Towards coexistence of cellular and WiFi networks in unlicensed spectrum: A neural networks based approach

Abstract

Long-Term Evolution in the Unlicensed Spectrum (LTE-U) is considered as an indispensable technology to mitigate the spectrum scarcity in wireless networks. Typical LTE transmissions are contention-free and centrally controlled by the Base Station (BS). However, the wireless networks that work in unlicensed bands use contention-based protocols for channel access, which raise the need to derive an efficient and fair coexistence mechanism among different radio access networks. In this paper, we propose a novel mechanism based on neural networks for the coexistence of an LTE-U BS in the unlicensed spectrum alongside with WiFi access points. Specifically, we model the problem in coexistence as a 2-Dimensions Hopfield Neural Network (2D-HNN) based optimization problem that aims to achieve fairness considering both the LTE-U data rate and the QoS requirements of WiFi networks. Using the energy function of 2D-HNNs, precise investigation of its minimization property can directly provide the solution of the optimization problem.

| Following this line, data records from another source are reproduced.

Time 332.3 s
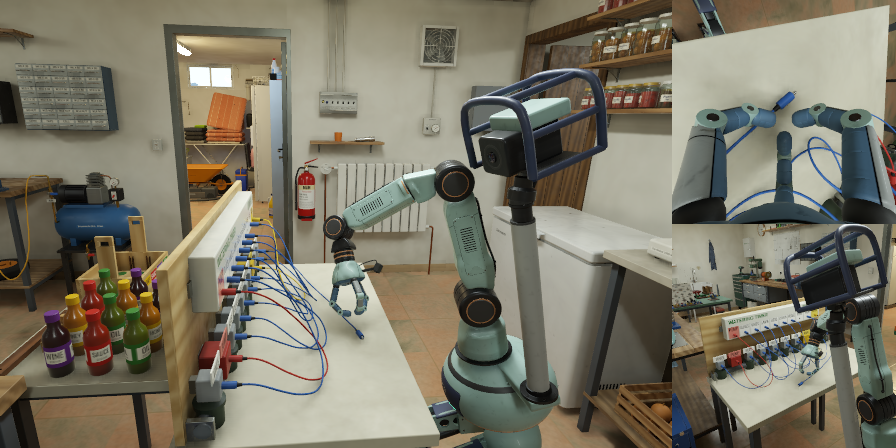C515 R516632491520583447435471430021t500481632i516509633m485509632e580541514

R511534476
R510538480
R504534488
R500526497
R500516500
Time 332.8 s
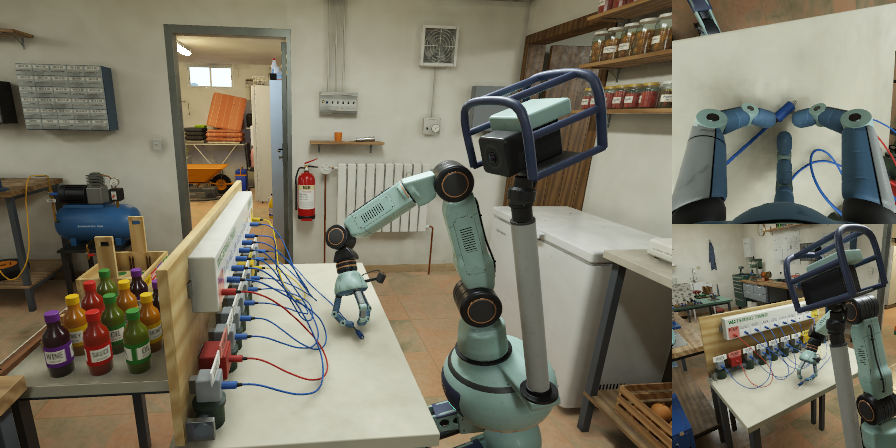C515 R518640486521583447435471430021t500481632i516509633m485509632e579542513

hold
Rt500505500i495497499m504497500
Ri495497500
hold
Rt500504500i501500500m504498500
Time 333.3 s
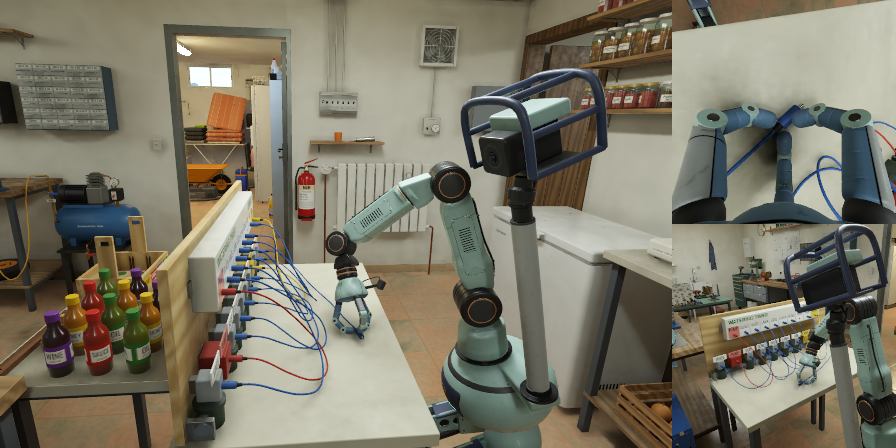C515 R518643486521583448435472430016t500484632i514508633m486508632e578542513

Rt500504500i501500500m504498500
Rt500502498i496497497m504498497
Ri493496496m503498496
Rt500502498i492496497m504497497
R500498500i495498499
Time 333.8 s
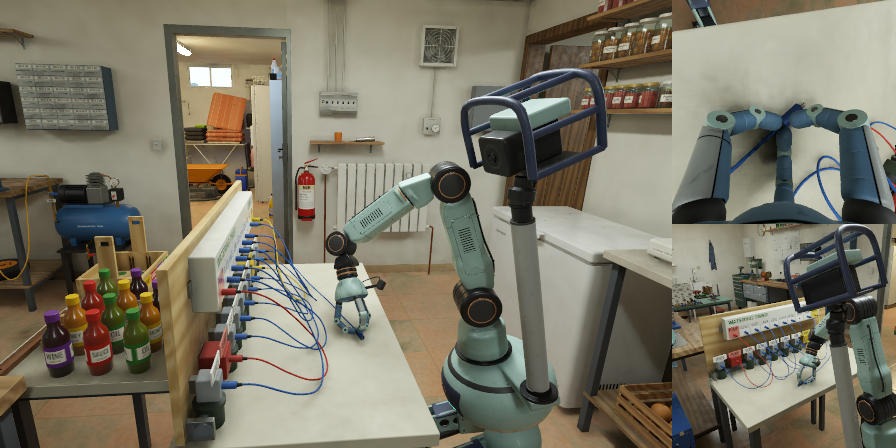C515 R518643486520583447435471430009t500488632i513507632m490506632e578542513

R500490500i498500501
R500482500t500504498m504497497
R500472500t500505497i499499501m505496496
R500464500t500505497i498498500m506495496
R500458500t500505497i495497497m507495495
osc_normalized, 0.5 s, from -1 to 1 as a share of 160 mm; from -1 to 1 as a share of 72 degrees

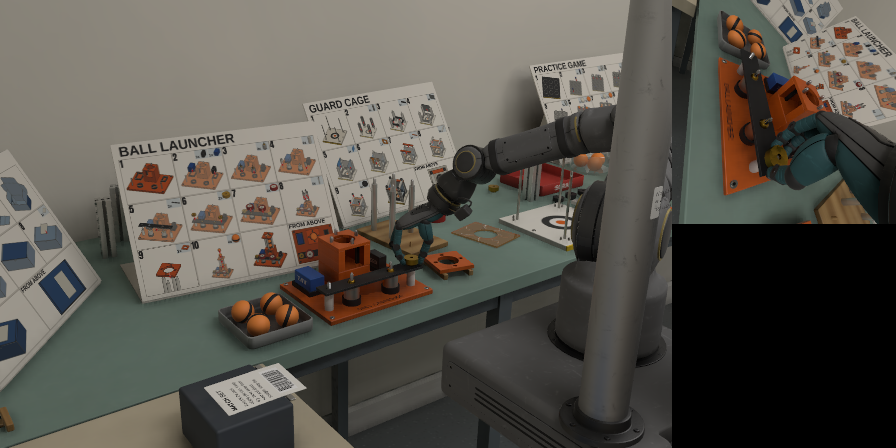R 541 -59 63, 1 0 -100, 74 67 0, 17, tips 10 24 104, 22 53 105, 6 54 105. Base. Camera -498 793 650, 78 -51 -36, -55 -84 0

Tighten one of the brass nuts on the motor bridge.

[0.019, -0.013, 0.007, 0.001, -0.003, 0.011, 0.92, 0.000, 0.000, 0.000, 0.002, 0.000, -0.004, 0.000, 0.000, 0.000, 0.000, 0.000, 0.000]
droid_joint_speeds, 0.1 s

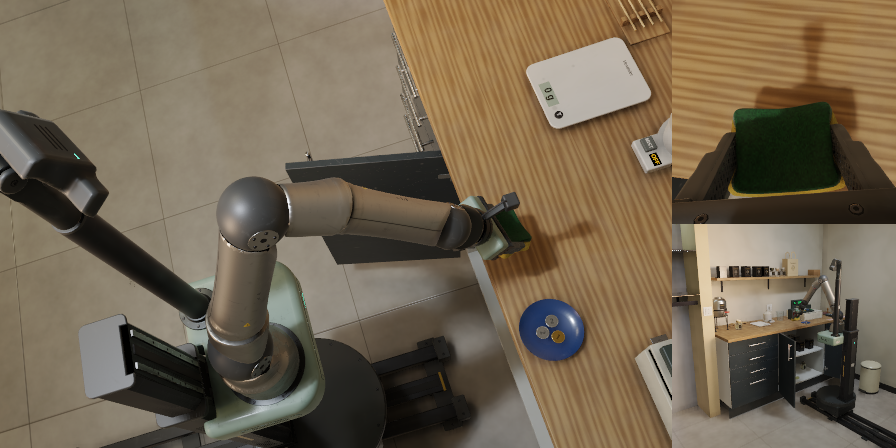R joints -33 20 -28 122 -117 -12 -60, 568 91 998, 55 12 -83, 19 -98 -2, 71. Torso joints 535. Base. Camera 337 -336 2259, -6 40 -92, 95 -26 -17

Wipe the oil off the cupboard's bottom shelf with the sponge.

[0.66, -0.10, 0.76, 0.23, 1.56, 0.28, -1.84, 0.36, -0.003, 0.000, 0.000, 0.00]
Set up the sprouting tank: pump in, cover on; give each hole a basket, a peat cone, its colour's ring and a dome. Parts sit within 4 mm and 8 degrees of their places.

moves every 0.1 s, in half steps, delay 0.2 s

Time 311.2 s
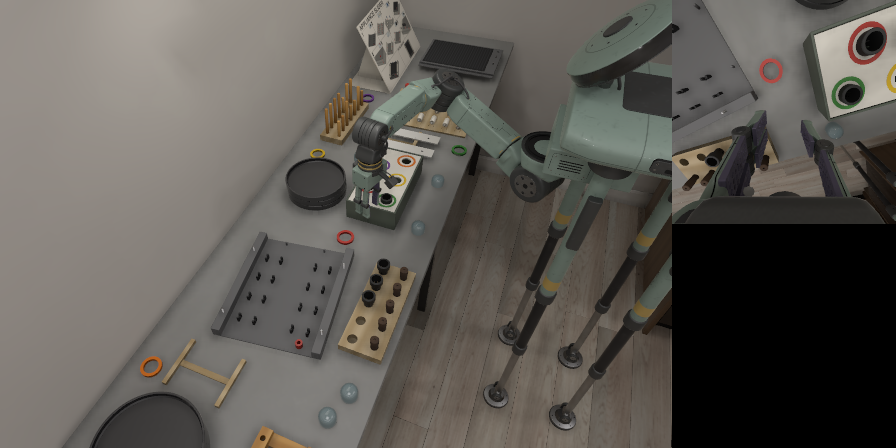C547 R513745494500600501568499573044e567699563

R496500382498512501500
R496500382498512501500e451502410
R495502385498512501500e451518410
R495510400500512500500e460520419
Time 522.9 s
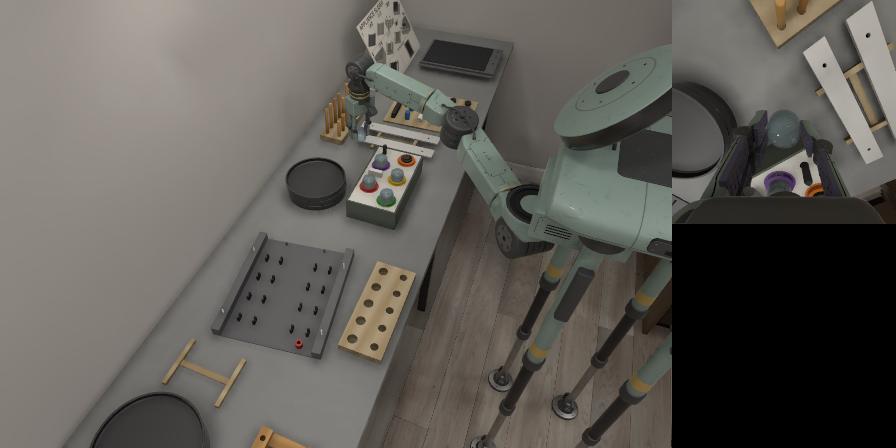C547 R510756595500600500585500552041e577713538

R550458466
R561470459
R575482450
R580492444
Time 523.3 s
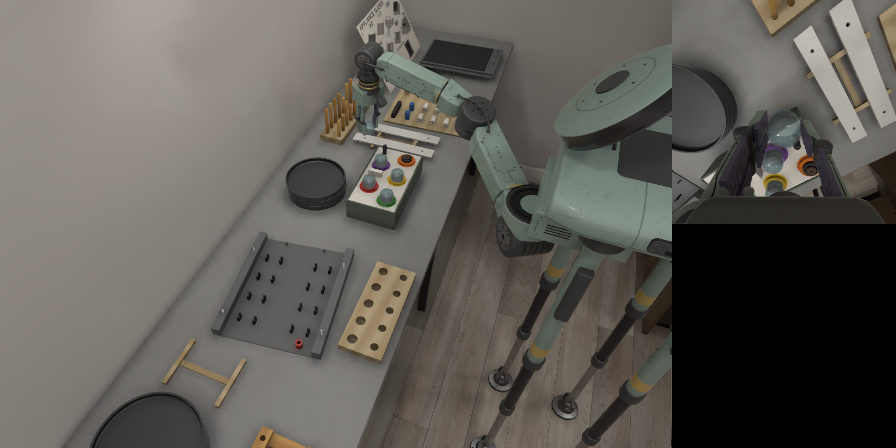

Furthermore, the problem of allocating the unlicensed resources to LTE-U users is modeled as a 2D-HNN and its energy function is leveraged to allocate resources to LTE-U users based on their channel states. Numerical results show that the proposed algorithm allows the LTE-U BS to work efficiently in the unlicensed spectrum while protecting the WiFi networks. Moreover, more than 90% fairness among the LTE-U users is achieved when allocating the unlicensed resources to LTE-U users based on the proposed algorithm.